ATV accident in Berne fatal
EAST BERNE — Daniel Ricketts, 50, was killed when, riding his all-terrain vehicle on his property on Saw Mill Road Saturday, police say, he struck a wire, cutting his neck, and was thrown from the ATV.
“He ran into a fine wire, like the wire on a guitar,” said Sheriff Craig D. Apple. The wire, he said, was strung four or five feet in the air, above the ground.
He described Ricketts’s wound this way: “He suffered a severe laceration to his throat and, unfortunately, it was fatal.”
Ricketts was growing “four very large, very thick” marijuana plants, Apple said, which investigators retrieved from his property on Saturday.
Barbed wire surrounded the plants, which were clustered together, he said, and there was a spring trap in the growing area; Apple said that these, along with the stretched wire, were meant to protect the marijuana plants.
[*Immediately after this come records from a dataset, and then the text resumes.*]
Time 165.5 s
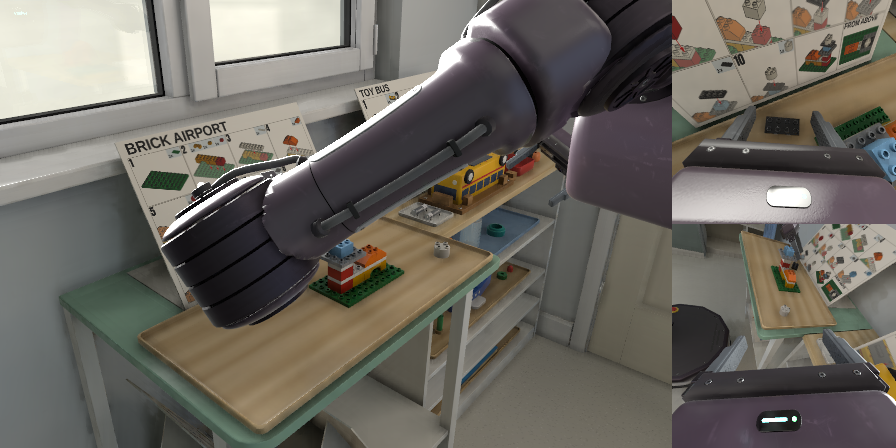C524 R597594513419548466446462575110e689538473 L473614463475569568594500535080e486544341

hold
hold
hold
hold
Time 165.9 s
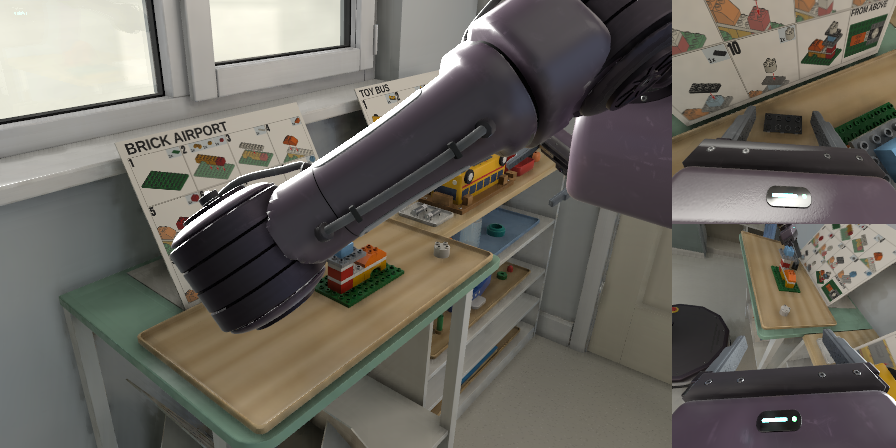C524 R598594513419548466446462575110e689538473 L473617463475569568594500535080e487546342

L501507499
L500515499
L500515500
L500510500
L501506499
The accident occurred at about 2:30 p.m. on Aug. 31, and Ricketts was pronounced dead at the scene by Albany County Coroner Paul Marra, according to a release from the sheriff’s office. Ricketts was driving a 1998 Honda Foreman ATV.
Ricketts’s family described him as a loving family man, and said he had four pot plants for his own use.
Apple said police received information there may be more marijuana and, on Tuesday, did a “fly by” and, looking from a helicopter, found none. “There was just an area with fresh earth,” he said, “…but we were unable to locate any more.”
Results from a toxicology report that would show drug and alcohol levels will not be available for “quite some time,” said Apple. He said such a report is “routine,” noting, “Almost every death, we take toxicology.”
Asked if there was any indication Ricketts was selling pot, Apple told The Enterprise there was “none whatsoever.”
Asked what the charge would be if four similar plants were found growing elsewhere, Apple said, depending on the weight, “It would be a misdemeanor or low-level felony.”
Apple said of the four plants, “If we had seen this from the air, we’d probably go in and pull it. We eradicate it to keep it from being sold on the streets.”
Apple went on, “We find a lot of camouflaged marijuana grow….This is only the second or third time I can recall traps….My biggest fear would be some young kid running through that on an ATV — not even a kid, an adult, anybody…You’re going from a low-level, unlawfully-grown cannabis to a potential homicide charge if you set a trap and someone gets injured. It’s really not worth it.”
He concluded, “All month, we’ll be up routinely, checking the whole county for marijuana."